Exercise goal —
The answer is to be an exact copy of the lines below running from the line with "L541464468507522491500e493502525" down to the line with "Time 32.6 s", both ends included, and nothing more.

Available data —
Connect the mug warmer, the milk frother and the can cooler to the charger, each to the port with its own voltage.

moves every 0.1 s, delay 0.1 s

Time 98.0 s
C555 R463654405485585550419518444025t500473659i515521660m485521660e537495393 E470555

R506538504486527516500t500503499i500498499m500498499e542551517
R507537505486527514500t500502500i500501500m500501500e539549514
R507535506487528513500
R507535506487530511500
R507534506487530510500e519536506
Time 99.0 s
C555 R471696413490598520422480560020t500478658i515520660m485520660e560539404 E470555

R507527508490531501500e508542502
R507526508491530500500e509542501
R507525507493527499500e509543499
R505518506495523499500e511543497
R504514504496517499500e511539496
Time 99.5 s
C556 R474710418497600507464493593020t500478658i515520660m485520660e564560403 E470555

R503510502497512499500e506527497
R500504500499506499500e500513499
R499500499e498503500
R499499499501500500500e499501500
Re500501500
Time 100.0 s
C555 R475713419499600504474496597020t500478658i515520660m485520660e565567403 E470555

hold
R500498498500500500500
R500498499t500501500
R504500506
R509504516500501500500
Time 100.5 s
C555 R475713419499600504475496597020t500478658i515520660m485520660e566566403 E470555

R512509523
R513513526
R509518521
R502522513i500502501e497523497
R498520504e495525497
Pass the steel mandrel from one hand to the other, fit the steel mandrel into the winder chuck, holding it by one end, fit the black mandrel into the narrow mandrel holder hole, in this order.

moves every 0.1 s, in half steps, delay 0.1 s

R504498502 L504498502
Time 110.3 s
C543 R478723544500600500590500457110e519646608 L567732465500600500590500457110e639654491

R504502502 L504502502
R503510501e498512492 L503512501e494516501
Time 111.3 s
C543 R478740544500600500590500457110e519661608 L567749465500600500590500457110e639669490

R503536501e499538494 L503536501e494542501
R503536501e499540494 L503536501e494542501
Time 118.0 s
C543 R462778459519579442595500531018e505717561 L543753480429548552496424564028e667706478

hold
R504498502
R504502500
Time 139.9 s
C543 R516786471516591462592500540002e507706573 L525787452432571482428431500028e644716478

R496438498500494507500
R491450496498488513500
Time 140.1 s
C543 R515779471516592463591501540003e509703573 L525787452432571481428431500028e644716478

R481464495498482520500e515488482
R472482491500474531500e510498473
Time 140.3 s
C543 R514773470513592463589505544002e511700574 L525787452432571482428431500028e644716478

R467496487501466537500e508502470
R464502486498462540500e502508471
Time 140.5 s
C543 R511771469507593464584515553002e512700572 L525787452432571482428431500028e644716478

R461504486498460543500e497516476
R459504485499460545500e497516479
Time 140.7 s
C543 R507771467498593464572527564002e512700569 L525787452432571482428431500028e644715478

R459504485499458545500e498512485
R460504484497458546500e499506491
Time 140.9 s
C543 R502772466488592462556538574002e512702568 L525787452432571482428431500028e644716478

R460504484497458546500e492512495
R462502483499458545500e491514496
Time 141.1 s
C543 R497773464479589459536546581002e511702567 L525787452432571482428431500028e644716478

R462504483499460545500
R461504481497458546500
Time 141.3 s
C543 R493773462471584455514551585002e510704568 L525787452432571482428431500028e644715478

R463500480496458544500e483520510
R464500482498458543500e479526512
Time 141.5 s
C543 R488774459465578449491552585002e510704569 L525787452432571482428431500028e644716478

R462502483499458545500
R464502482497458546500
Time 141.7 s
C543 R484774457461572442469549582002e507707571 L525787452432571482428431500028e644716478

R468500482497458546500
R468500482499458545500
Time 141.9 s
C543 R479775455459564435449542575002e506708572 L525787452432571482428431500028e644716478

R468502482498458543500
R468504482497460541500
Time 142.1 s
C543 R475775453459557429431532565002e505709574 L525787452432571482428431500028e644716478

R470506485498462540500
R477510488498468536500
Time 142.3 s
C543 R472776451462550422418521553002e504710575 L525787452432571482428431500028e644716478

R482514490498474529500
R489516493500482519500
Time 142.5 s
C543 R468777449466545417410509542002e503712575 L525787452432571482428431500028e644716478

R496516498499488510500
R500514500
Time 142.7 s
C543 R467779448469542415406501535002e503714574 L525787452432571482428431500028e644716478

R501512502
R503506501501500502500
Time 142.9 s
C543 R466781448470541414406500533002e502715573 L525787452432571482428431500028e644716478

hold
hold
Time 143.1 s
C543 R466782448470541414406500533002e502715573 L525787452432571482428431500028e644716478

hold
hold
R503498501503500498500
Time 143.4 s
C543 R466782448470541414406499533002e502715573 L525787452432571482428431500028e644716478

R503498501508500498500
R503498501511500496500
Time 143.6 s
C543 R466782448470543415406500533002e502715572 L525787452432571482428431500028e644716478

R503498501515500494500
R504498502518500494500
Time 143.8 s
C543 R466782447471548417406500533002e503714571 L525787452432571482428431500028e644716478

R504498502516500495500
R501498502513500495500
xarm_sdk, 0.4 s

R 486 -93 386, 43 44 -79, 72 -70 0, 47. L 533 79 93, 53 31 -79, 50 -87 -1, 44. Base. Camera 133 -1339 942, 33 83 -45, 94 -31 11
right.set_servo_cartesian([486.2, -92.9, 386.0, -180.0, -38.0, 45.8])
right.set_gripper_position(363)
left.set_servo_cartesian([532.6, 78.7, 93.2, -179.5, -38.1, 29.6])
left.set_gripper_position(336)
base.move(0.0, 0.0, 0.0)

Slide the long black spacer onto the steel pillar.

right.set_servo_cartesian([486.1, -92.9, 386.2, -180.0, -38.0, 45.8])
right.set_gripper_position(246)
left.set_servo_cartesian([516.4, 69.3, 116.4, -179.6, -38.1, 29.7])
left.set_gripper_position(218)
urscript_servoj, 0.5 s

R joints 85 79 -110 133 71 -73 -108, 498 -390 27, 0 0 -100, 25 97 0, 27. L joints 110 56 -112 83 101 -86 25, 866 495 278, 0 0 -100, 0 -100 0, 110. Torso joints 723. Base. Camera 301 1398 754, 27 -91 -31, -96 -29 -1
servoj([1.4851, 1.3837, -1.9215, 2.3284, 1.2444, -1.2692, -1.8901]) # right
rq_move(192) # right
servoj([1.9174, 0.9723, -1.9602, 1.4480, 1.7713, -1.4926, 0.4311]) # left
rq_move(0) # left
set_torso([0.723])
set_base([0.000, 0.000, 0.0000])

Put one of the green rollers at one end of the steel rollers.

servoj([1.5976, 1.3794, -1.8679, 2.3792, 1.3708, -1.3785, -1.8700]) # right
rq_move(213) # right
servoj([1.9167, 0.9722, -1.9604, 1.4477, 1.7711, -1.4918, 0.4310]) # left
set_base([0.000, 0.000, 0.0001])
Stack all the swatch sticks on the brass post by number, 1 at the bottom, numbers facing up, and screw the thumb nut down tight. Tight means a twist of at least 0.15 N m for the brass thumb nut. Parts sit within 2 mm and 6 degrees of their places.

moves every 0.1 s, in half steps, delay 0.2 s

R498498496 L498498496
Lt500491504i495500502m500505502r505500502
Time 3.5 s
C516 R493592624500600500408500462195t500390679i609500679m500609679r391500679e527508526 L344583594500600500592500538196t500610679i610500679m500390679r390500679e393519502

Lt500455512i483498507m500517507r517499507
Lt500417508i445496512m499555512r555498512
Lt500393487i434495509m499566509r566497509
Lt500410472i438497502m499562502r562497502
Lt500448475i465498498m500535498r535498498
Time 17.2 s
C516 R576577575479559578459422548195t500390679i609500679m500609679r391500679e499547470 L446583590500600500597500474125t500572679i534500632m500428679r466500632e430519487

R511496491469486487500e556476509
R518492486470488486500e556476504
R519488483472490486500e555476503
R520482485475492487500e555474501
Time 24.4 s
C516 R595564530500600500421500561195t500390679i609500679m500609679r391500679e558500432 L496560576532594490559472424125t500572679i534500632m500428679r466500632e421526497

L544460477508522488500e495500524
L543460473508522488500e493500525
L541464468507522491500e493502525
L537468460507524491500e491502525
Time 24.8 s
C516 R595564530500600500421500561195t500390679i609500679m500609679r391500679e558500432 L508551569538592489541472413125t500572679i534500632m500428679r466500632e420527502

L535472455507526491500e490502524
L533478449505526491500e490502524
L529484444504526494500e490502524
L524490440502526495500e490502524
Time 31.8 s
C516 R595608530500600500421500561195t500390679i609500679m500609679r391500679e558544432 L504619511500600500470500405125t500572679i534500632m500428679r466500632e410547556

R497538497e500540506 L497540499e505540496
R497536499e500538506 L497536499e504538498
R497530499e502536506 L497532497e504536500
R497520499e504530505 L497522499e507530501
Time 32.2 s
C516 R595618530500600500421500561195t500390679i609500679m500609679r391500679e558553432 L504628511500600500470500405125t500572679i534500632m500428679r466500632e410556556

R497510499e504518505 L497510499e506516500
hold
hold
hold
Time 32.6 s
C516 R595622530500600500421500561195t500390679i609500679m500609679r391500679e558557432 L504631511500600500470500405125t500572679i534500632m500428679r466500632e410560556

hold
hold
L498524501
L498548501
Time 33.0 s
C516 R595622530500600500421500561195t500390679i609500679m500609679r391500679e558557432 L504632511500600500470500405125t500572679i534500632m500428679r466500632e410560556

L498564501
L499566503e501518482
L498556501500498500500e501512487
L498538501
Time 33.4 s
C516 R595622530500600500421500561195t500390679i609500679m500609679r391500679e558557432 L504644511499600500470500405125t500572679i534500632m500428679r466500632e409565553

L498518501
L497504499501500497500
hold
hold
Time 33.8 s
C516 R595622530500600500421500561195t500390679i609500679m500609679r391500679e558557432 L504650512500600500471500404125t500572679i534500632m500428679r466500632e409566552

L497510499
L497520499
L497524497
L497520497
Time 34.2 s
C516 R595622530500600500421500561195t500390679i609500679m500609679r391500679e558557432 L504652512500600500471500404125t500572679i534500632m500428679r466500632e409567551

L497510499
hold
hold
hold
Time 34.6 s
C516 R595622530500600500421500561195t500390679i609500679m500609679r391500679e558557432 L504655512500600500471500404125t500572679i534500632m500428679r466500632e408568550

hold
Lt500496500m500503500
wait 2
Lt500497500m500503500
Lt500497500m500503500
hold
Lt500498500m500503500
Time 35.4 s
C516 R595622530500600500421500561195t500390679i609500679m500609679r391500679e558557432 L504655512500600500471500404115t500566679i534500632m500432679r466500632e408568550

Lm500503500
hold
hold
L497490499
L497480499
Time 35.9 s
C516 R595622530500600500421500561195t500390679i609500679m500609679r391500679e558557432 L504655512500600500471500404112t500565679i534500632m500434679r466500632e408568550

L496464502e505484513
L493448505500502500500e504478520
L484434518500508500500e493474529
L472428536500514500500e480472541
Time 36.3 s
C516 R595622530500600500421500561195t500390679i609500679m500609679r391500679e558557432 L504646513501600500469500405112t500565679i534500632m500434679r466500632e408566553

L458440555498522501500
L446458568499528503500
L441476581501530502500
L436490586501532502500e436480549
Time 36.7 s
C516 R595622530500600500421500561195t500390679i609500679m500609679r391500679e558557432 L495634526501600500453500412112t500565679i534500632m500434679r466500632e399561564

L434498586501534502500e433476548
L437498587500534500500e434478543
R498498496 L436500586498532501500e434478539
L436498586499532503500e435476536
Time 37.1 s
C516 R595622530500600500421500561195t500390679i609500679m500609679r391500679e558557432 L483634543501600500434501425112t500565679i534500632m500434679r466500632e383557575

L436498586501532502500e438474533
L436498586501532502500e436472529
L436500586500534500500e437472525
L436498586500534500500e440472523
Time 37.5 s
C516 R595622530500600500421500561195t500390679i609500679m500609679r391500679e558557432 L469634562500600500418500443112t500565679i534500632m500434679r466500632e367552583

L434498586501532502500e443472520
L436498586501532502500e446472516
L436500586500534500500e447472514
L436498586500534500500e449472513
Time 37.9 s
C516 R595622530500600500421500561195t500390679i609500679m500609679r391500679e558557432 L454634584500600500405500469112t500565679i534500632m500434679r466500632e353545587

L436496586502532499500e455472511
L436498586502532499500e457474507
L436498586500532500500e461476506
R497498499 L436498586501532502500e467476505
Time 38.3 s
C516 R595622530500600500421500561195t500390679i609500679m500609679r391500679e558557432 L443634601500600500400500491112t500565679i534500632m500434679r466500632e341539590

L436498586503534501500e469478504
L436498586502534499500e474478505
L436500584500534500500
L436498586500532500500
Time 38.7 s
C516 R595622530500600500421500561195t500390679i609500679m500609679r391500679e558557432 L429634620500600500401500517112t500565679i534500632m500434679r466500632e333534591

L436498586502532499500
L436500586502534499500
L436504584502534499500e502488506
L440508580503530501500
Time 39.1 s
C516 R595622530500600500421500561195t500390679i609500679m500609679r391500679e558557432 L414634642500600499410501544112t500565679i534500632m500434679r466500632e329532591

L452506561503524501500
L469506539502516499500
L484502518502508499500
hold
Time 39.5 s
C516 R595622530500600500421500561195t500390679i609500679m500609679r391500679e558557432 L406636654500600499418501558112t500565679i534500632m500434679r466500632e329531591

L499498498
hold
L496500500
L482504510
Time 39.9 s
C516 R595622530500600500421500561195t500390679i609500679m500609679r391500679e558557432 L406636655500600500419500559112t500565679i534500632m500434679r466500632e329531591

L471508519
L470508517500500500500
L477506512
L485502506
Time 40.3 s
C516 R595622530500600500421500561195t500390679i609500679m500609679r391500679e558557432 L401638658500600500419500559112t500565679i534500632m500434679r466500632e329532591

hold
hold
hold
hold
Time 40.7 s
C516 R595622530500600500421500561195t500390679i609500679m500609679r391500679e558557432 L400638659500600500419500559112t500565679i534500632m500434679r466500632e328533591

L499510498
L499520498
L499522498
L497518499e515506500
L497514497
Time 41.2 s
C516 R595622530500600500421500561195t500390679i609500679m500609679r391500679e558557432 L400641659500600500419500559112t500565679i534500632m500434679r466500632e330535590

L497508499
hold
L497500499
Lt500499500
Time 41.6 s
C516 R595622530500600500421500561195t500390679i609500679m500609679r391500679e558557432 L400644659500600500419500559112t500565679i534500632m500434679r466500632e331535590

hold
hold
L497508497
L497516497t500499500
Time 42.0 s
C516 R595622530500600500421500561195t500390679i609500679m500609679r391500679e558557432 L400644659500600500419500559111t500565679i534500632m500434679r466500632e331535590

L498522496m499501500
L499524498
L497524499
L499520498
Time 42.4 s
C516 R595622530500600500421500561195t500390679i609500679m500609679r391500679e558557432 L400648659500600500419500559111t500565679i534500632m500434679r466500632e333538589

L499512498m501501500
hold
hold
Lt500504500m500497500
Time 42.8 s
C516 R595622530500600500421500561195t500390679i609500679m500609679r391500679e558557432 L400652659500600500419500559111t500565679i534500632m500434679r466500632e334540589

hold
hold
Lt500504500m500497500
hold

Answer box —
L541464468507522491500e493502525
L537468460507524491500e491502525
Time 24.8 s
C516 R595564530500600500421500561195t500390679i609500679m500609679r391500679e558500432 L508551569538592489541472413125t500572679i534500632m500428679r466500632e420527502

L535472455507526491500e490502524
L533478449505526491500e490502524
L529484444504526494500e490502524
L524490440502526495500e490502524
Time 31.8 s
C516 R595608530500600500421500561195t500390679i609500679m500609679r391500679e558544432 L504619511500600500470500405125t500572679i534500632m500428679r466500632e410547556

R497538497e500540506 L497540499e505540496
R497536499e500538506 L497536499e504538498
R497530499e502536506 L497532497e504536500
R497520499e504530505 L497522499e507530501
Time 32.2 s
C516 R595618530500600500421500561195t500390679i609500679m500609679r391500679e558553432 L504628511500600500470500405125t500572679i534500632m500428679r466500632e410556556

R497510499e504518505 L497510499e506516500
hold
hold
hold
Time 32.6 s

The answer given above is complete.